As I said in my previous post, I am not a fan of action movies. (Though upon further reflection, Blade Runner wasn't really an action movie.) However, Total Recall is an example of the kind I like - it was funny (I can't really tell if it was supposed to be or not) and it wasn't trying to make a film out of a movie. It accepted what it was, an entertaining couple of hours with lots of guns and pretty people.
Again, though, I've gotten off track. Since I've been thinking a lot about my midterm paper, I'm interested in the way the narrative elements blurred the edges of reality in this movie. Since I'm in a fiction-writing program, the term that comes to mind is "unreliable narrator." Though there was not a narrator per se, there was the fact that the audience never knew what was going on. (Not even a little bit.) Unreliable narrators, as I've observed, are sometimes a weakness of a piece, but when there is a reason for their presence they can be absolutely pivotal to the plot. In this case, it was the latter. Not knowing what was going on allowed me to see that Quaid did not know what was going on.

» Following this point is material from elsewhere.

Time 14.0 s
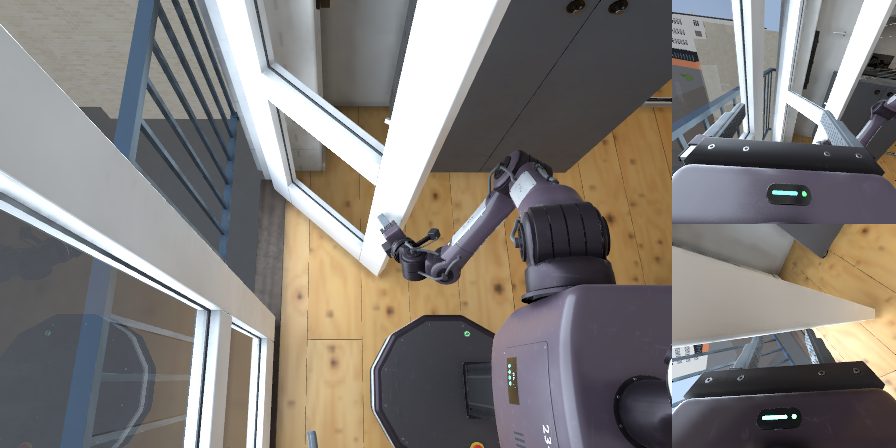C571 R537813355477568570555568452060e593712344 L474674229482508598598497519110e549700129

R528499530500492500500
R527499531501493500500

This film also broaches the subject of what it means to have an identity. (Still thinking of my midterm project.) When Quaid went to Recall, they sold him memories, allowing him to be himself in a different world, but they upped the stakes when they sold him another identity. If the rest of the plot took place in the Recall experience, Quaid's memories and new identity as a secret agent became part of the same package, but both functioned as extensions of himself. In Blade Runner, Rachael's memories convinced her that she was a person. The same is true of Quaid. If he was Howser, he was still convinced that he was Quaid. If he wasn't Howser, the manipulation of his identity to believe he might be proves how blurry his reality actually was.
Maybe I was wrong - maybe this is a film after all.